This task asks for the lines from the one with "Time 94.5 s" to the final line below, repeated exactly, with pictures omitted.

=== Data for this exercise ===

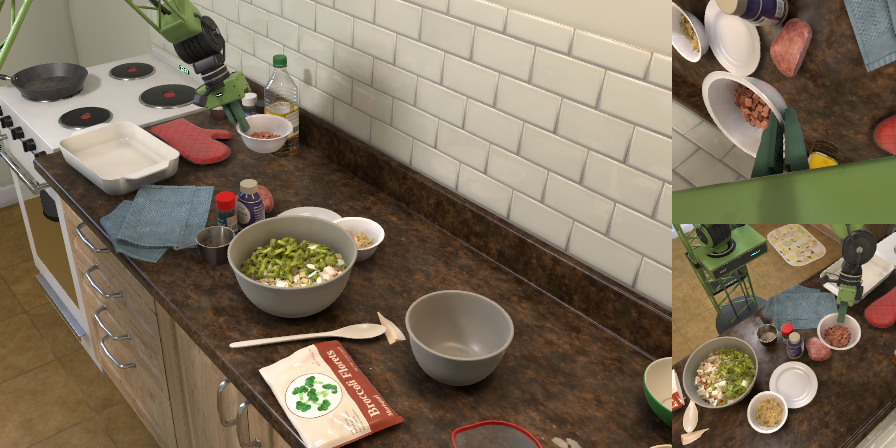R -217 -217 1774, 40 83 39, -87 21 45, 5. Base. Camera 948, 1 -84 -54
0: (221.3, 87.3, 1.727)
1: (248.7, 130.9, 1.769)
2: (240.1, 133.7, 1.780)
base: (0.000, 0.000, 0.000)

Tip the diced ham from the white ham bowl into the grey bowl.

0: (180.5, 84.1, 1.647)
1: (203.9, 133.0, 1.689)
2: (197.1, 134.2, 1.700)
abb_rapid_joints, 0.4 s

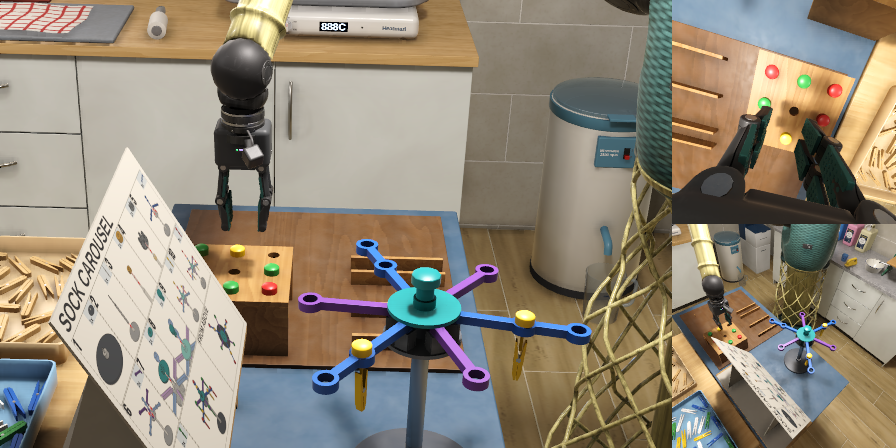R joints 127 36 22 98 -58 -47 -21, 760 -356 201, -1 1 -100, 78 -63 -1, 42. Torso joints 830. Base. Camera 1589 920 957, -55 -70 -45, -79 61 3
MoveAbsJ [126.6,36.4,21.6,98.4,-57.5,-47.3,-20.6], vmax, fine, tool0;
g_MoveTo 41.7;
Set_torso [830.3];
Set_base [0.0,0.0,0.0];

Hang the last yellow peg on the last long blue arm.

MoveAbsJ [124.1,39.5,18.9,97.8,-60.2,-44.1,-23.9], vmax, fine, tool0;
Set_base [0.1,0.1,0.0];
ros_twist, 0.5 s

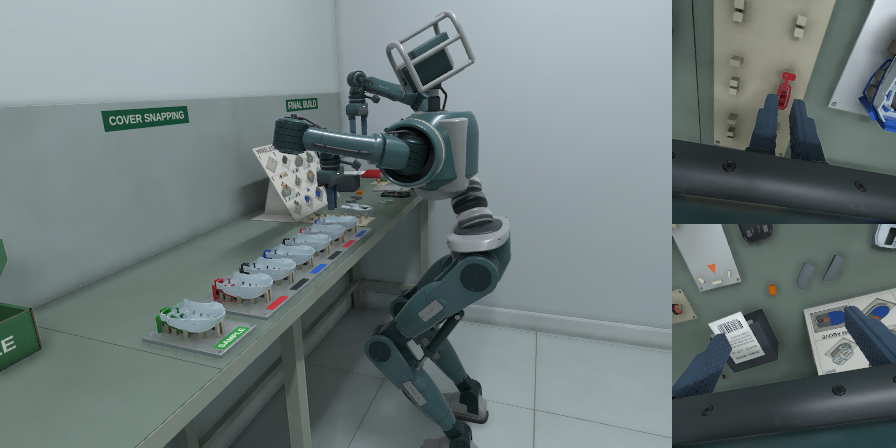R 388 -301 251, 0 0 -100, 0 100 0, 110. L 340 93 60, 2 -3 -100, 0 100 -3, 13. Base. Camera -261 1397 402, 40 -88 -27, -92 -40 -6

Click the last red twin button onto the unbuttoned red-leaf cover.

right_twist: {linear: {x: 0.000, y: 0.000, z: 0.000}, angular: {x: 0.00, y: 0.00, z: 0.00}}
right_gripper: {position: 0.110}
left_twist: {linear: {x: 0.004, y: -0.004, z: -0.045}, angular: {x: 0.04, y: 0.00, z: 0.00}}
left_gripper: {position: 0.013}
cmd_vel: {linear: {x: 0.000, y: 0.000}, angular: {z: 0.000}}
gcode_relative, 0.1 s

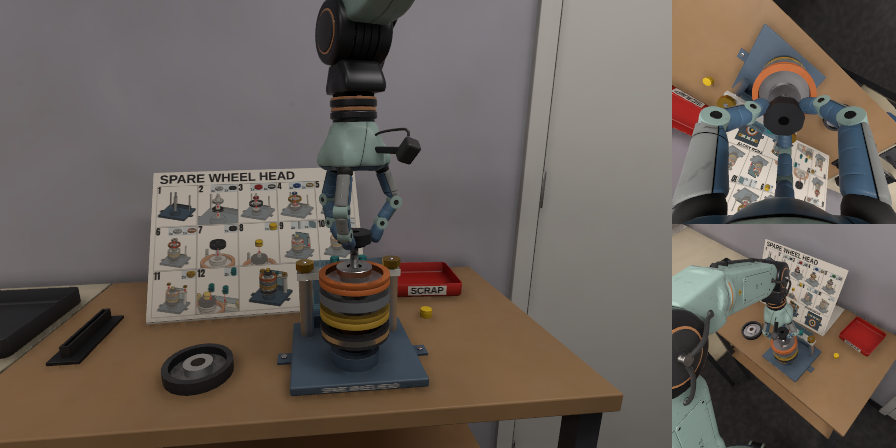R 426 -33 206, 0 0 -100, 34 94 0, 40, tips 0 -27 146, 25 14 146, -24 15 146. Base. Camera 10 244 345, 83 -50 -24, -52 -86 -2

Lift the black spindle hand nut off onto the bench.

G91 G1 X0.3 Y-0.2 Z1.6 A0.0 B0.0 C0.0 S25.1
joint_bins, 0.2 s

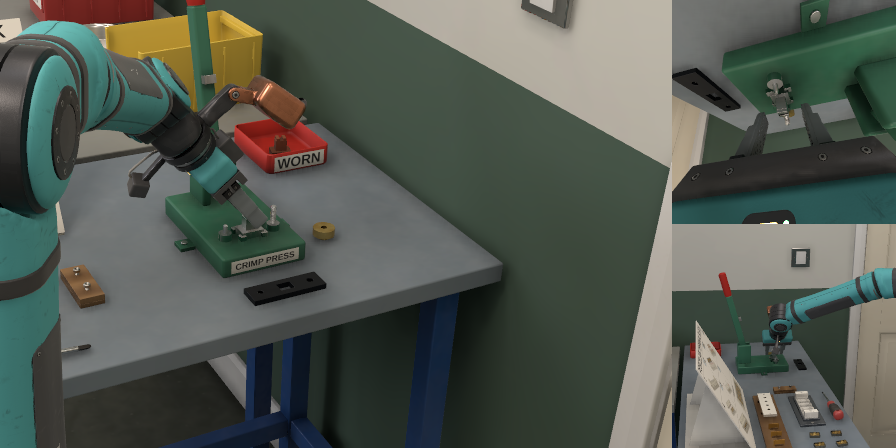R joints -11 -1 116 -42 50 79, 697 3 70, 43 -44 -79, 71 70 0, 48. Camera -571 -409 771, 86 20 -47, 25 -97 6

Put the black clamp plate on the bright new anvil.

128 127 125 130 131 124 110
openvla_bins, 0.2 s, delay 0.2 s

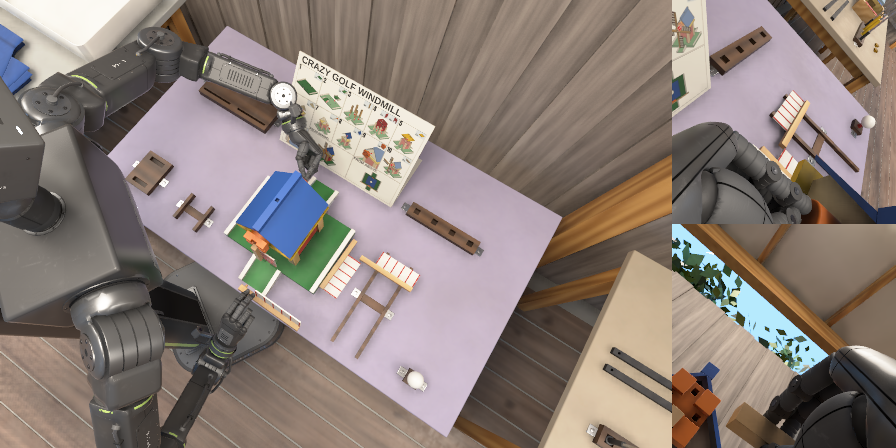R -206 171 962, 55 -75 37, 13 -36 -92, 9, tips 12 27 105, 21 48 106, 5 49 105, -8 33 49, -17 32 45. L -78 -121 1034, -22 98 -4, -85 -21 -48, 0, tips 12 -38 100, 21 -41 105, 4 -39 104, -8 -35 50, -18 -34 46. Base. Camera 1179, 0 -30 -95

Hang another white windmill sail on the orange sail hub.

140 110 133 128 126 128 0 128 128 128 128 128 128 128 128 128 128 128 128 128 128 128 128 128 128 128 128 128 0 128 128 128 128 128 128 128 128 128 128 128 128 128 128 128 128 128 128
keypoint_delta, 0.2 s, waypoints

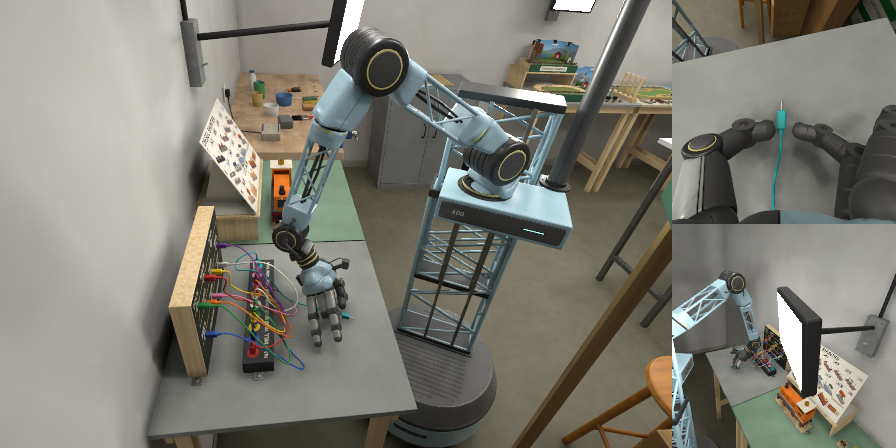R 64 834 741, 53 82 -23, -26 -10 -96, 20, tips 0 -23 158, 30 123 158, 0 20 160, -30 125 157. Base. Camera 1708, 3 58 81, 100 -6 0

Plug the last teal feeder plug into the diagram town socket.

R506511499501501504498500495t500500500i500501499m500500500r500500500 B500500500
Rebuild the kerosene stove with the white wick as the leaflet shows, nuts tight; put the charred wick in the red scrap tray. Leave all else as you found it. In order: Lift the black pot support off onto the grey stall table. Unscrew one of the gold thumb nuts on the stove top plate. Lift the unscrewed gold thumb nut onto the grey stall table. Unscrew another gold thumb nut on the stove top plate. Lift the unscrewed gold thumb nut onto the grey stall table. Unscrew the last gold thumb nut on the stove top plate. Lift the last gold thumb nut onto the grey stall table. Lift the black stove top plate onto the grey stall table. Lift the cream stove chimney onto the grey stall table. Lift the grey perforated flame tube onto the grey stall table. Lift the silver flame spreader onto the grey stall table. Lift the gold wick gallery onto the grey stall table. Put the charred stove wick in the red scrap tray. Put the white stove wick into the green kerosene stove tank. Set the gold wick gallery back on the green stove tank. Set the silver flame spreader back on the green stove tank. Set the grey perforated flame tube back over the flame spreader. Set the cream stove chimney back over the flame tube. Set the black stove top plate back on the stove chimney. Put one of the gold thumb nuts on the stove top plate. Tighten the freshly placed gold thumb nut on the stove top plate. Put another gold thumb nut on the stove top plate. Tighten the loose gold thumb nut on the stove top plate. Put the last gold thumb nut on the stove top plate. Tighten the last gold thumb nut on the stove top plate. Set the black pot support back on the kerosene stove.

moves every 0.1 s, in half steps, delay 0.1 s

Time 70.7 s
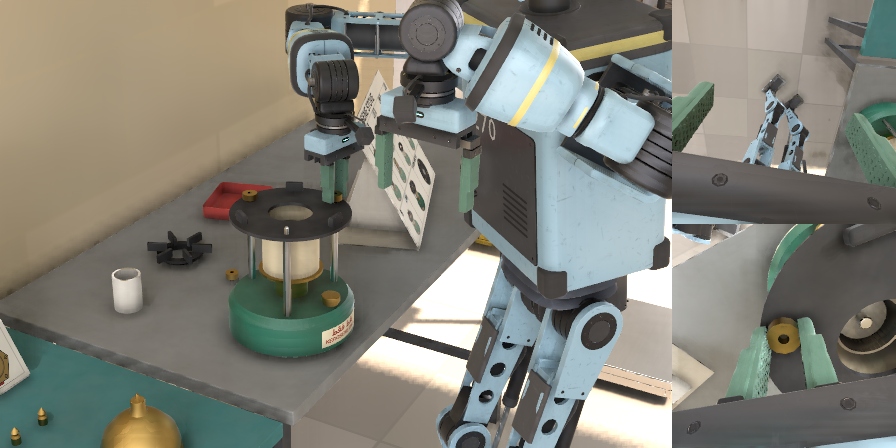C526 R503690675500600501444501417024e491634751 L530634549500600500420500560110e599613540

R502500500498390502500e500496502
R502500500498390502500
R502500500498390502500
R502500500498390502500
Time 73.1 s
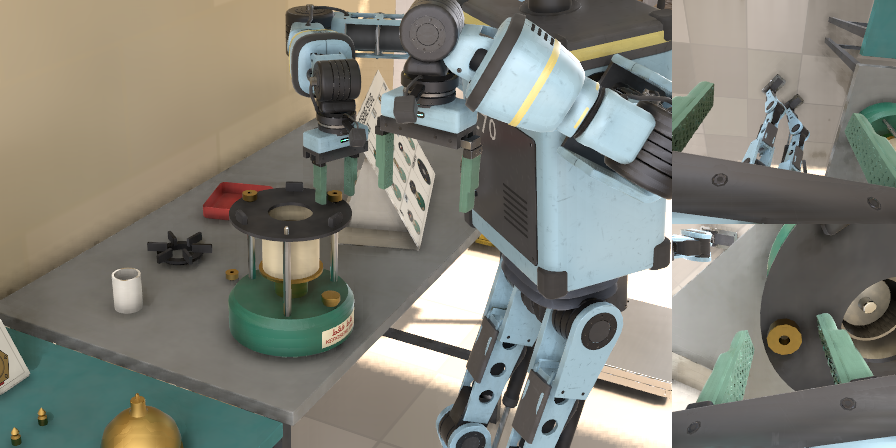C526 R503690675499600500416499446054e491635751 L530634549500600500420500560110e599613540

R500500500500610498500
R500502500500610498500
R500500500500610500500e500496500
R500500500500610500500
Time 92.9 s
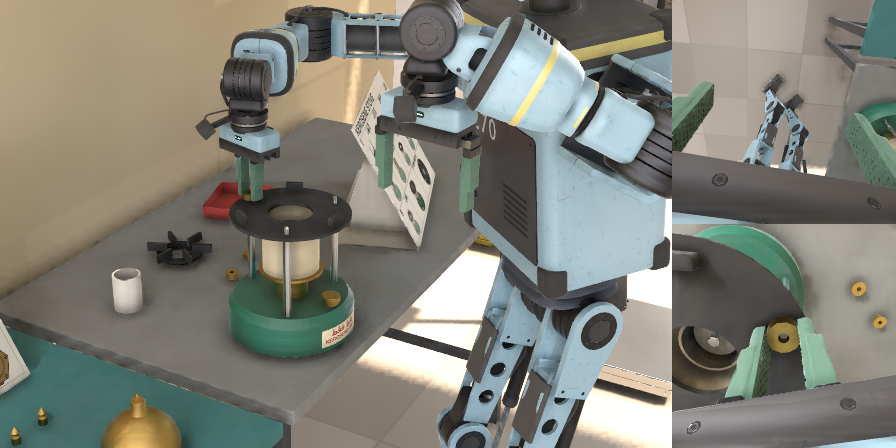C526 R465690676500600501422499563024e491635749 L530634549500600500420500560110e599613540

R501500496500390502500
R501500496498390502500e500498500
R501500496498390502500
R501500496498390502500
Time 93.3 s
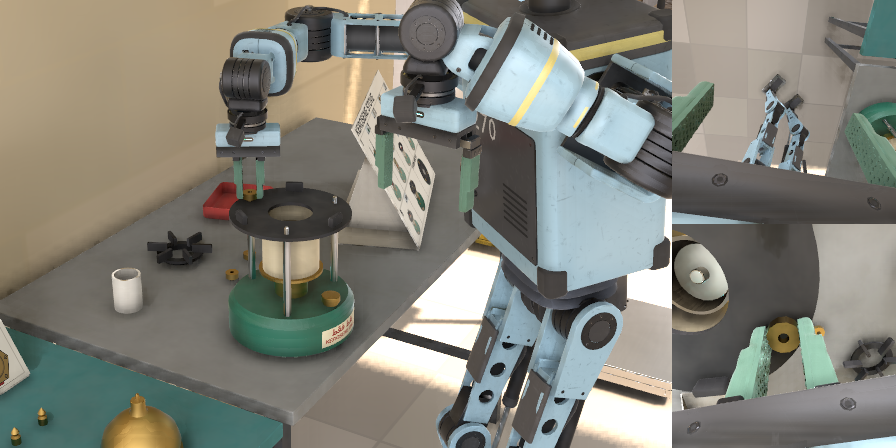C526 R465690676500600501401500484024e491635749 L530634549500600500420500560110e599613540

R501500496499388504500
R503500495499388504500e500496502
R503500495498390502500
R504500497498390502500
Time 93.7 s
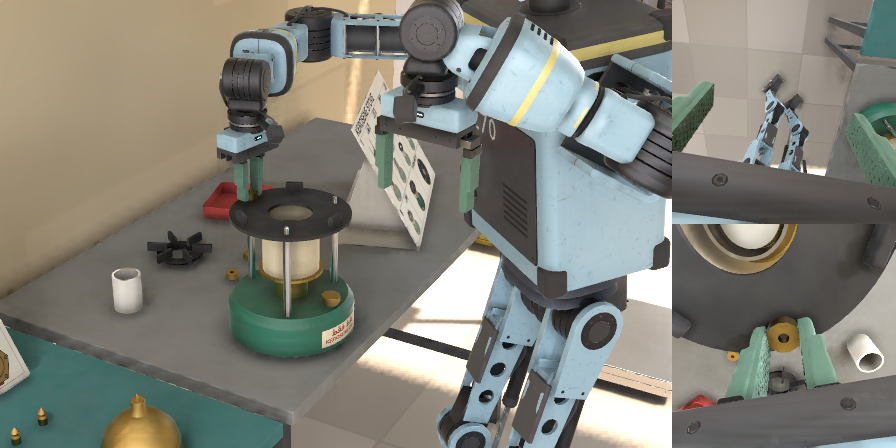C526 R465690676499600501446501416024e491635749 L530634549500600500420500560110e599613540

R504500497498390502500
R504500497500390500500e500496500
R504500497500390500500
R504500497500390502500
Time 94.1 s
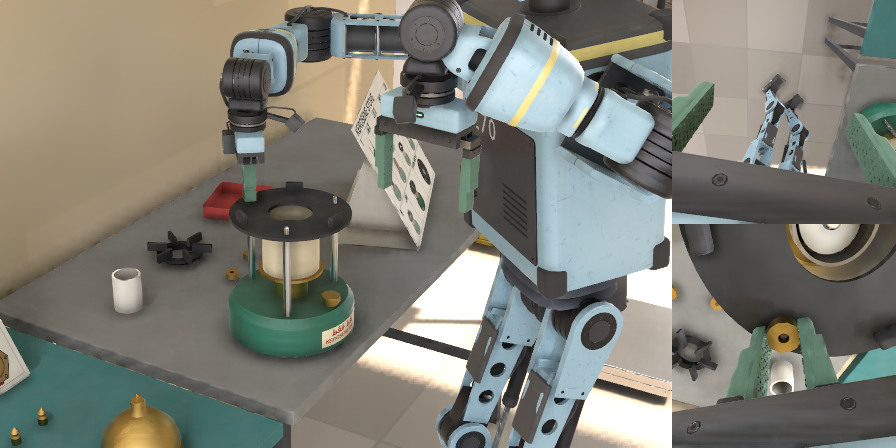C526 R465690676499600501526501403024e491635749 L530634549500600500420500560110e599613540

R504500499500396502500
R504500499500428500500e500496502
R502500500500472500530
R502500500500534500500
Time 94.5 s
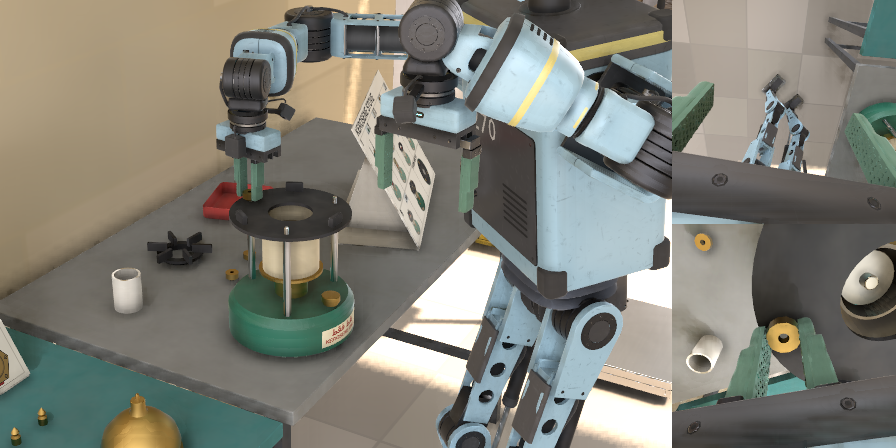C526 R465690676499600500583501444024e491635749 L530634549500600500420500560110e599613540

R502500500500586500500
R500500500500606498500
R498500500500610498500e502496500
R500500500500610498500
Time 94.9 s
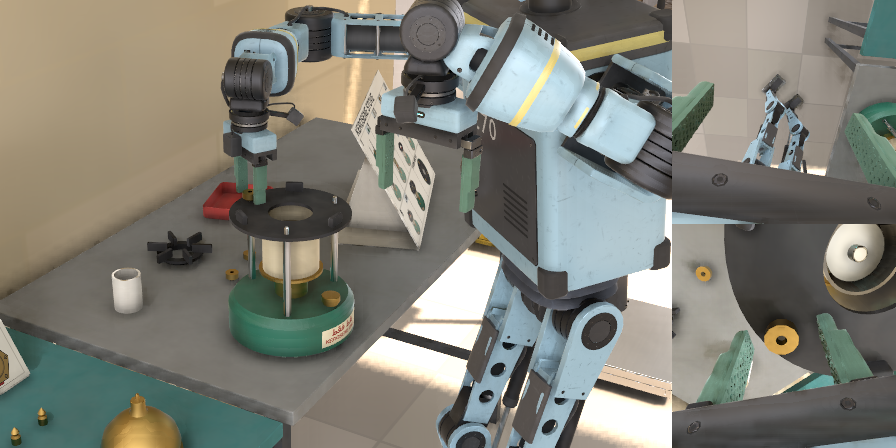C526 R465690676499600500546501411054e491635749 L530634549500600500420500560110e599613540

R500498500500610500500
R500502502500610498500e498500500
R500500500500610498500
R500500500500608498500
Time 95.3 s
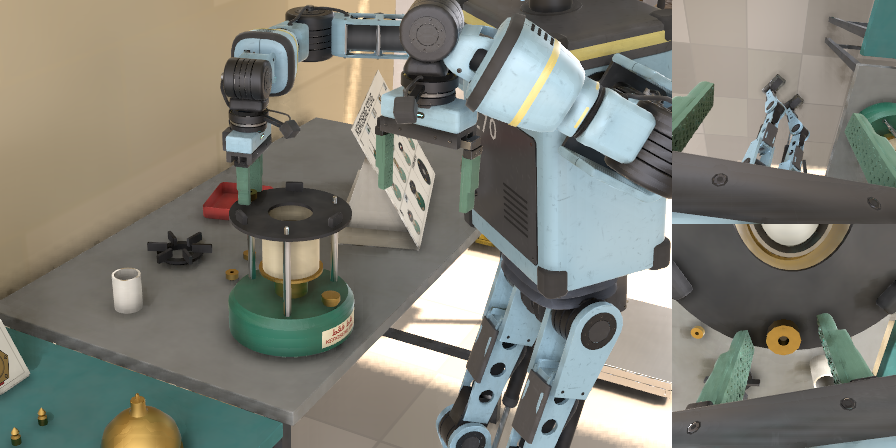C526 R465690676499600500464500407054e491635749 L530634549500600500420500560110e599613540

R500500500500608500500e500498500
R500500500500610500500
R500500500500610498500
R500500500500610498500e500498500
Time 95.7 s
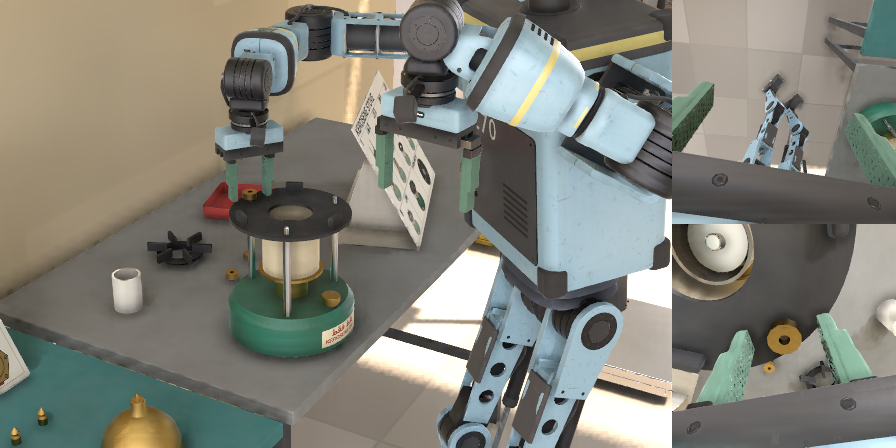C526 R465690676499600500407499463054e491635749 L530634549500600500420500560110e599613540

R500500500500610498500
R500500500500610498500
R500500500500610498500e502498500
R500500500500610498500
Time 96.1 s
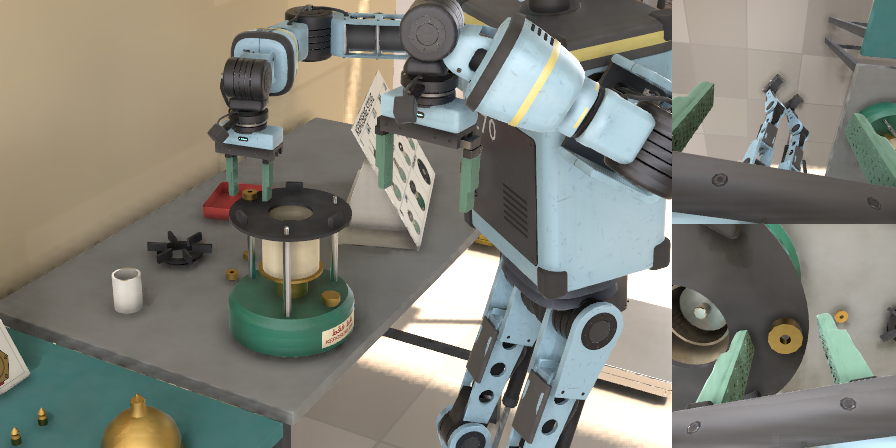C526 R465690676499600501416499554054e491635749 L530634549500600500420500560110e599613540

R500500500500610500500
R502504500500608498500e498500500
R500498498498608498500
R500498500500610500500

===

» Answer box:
Time 94.5 s
C526 R465690676499600500583501444024e491635749 L530634549500600500420500560110e599613540

R502500500500586500500
R500500500500606498500
R498500500500610498500e502496500
R500500500500610498500
Time 94.9 s
C526 R465690676499600500546501411054e491635749 L530634549500600500420500560110e599613540

R500498500500610500500
R500502502500610498500e498500500
R500500500500610498500
R500500500500608498500
Time 95.3 s
C526 R465690676499600500464500407054e491635749 L530634549500600500420500560110e599613540

R500500500500608500500e500498500
R500500500500610500500
R500500500500610498500
R500500500500610498500e500498500
Time 95.7 s
C526 R465690676499600500407499463054e491635749 L530634549500600500420500560110e599613540

R500500500500610498500
R500500500500610498500
R500500500500610498500e502498500
R500500500500610498500
Time 96.1 s
C526 R465690676499600501416499554054e491635749 L530634549500600500420500560110e599613540

R500500500500610500500
R502504500500608498500e498500500
R500498498498608498500
R500498500500610500500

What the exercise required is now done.